Today is going to be a good day.
That’s what I have to keep telling myself each day when I feel myself starting to slip into The Bad Place. The Bad Place, the place I vowed never to go back to after moving past The Bad Place years ago. I first went to The Bad Place when I found out my grandmother had colon cancer right before I began my junior year of high school. I should probably mention that I found out about my grandmother’s diagnosis on my sixteenth birthday.
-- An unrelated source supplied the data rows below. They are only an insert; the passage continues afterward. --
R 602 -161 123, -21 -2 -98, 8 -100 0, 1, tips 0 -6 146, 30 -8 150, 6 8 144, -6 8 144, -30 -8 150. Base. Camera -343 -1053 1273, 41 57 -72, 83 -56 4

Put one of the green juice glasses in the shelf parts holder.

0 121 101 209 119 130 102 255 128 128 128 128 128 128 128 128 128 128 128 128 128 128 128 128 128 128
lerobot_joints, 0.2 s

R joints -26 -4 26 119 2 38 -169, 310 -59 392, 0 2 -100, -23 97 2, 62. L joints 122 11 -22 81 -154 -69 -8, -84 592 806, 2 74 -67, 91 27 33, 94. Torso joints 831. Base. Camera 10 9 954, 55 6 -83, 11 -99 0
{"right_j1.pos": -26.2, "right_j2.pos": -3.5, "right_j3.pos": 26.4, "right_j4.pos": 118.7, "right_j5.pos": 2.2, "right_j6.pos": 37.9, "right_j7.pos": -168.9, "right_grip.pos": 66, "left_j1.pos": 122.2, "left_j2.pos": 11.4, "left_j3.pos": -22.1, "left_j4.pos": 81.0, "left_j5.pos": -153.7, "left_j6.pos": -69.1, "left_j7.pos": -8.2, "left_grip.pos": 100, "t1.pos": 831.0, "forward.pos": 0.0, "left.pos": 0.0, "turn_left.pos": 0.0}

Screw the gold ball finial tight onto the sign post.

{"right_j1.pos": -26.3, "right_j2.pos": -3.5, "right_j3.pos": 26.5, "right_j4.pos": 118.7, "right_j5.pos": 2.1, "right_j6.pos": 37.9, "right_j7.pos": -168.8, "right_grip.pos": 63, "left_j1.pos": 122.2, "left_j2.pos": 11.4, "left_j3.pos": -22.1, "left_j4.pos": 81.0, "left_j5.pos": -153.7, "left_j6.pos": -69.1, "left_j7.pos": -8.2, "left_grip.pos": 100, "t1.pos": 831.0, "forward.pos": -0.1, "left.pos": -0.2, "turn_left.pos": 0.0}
See, my aunt came to drop off my birthday present from my grandmother, a simple yet elegant gold band, and after a lull in the typical birthday-day questions, she just blurted it out: “Nana has cancer.” My parents had agreed to tell me after school started, to make sure I had adjusted to junior year before finding out the news, but the news came to me in the form of a true birthday surprise.
I spent my junior year in The Bad Place, a state of numbness from the world, not caring that much because my grandmother, the woman who was such a significant part of my life, had cancer and was dying. At times, I would visualize The Bad Place. Dark, dimly lit woods, and a path surrounded by barren trees on all sides. Ahead, a light. Although bright, it is so far, and no matter how far I walk, it remains ever distant. Other times, I would imagine myself caught in the ocean, clinging to a narrow rock while a storm churns the water, blasting me with heavy waves, winds, and rain.
Now, I cling to the good days. I treasure the moments that take my mind away from The News, that reaffirm that it will get better, that God is protecting my family and will care for us, and when I don’t feel like I’m moving towards The Bad Place. Because I can’t go back to The Bad Place. I need to remain in The Good Place for my family, so that I can continue to remain strong for them, no matter how downtrodden I may feel on the inside. I have people depending on me; and so, if I won’t remain in The Good Place for me, I will do it for them.
Thankfully, over the years I have grown to love The Good Place as my place of choice. And so, I will continue to fight for the good days.